For jointly owned property, each owner counts their own share of the gross rent towards their own threshold. That's worth working through with a real example.

Important

Qualifying income is measured on gross rent, before expenses. Many landlords assume it's based on profit and wrongly conclude they're not in scope. Check the gross figure.

Take Sofia and Leo, who own a rental flat together as an equal 50/50 split. It brings in £64,000 of gross rent a year.

  • Sofia: £32,000 (her half of the rent) plus £25,000 of self-employment income from her design work = £57,000, so she's mandated from 6 April 2026.

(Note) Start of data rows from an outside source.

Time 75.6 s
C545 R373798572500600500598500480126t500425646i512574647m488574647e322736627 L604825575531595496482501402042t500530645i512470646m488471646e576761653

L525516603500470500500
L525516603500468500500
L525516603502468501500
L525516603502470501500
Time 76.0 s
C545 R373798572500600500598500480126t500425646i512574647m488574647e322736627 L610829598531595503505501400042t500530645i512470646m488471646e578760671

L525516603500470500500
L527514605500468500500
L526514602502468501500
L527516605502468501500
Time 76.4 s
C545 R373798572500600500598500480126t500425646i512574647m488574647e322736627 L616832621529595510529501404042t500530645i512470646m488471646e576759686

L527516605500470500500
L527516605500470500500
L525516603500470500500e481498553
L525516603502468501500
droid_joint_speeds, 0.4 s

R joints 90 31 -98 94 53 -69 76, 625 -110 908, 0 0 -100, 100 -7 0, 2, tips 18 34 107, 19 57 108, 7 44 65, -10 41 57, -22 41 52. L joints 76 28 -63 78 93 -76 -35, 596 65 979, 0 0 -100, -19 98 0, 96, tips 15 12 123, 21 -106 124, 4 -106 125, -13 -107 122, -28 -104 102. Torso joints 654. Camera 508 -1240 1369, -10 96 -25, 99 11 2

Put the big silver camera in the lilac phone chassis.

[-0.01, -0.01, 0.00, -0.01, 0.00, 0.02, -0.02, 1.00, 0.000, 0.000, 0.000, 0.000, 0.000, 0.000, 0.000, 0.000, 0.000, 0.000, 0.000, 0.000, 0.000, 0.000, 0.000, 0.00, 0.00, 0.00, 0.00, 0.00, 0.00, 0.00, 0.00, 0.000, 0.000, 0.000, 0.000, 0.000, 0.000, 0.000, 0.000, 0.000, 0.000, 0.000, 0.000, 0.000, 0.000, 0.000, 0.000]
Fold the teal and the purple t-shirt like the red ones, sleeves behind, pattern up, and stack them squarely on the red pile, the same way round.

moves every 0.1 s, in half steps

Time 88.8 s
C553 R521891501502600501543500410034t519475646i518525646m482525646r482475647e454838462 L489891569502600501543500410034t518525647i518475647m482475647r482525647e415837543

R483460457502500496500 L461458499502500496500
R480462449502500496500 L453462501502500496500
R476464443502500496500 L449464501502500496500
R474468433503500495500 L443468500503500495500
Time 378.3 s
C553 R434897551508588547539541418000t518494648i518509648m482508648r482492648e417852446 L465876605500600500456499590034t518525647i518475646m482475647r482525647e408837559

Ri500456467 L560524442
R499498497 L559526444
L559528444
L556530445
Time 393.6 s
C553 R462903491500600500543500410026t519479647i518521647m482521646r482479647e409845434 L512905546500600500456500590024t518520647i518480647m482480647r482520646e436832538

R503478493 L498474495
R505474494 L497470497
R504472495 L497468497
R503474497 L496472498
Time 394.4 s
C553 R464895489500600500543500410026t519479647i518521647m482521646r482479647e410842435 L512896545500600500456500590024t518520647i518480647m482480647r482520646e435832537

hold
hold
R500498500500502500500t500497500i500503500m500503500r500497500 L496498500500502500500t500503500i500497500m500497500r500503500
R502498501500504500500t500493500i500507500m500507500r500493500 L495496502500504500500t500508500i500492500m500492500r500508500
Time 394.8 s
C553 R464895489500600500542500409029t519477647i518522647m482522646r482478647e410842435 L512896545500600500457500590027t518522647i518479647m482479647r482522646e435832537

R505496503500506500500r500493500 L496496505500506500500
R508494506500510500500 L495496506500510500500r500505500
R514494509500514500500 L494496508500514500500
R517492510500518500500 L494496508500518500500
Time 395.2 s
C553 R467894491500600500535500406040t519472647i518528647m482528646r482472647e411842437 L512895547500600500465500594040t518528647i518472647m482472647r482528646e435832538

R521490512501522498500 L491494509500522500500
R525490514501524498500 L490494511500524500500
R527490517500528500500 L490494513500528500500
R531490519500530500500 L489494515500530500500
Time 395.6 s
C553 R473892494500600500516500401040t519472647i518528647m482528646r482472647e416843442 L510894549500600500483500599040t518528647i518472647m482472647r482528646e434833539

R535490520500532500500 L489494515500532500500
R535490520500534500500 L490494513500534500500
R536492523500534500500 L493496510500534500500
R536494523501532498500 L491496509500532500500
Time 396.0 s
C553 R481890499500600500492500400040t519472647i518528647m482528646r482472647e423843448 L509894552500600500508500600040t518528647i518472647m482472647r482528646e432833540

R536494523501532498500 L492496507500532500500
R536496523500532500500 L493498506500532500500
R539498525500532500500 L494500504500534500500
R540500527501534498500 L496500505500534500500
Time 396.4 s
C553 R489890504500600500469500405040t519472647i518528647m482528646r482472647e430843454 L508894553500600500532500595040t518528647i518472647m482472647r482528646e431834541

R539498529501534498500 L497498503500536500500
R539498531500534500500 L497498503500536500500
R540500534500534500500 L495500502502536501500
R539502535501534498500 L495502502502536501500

  • Leo: £32,000 (his half of the rent), with no other qualifying income, so he's mandated from 6 April 2027.

Same flat, same split, two different start dates. Each owner is assessed on their own share plus their own other qualifying income.

What changes day to day?

Day to day, you swap one annual scramble for a steadier rhythm. You record income and expenses as you go, in digital records rather than a shoebox or a year-end spreadsheet.

Four times a year you send a quarterly update. These are cumulative, so each one always runs from 6 April to the end of that quarter, not just the latest three months. Your first update covers 6 April to 5 July, the second covers 6 April to 5 October, and so on. After the tax year ends you submit your final declaration, where you confirm the full picture and claim your reliefs, by the same 31 January deadline you already know.

Pro Tip

The 31 January payment deadline doesn't move under MTD. Filing your final declaration early locks in an accurate position sooner without bringing your tax payment date forward.

What to do now

You don't need to do everything today, but three things are worth getting right before you're mandated rather than scrambling once you are.

  • Check your gross rental income, plus your share if you own jointly, against the thresholds, so you know which wave you're in.

  • Start keeping records the right way now, so the switch to digital records is a continuation rather than a fresh start.

  • Choose a provider before you're mandated. The landlords who struggle are the ones who leave software until a deadline letter lands.

That last point is where the real choice sits. If you already have a provider handling your Self Assessment return, the move to MTD is far smoother when it's the same team carrying your records and your figures straight across.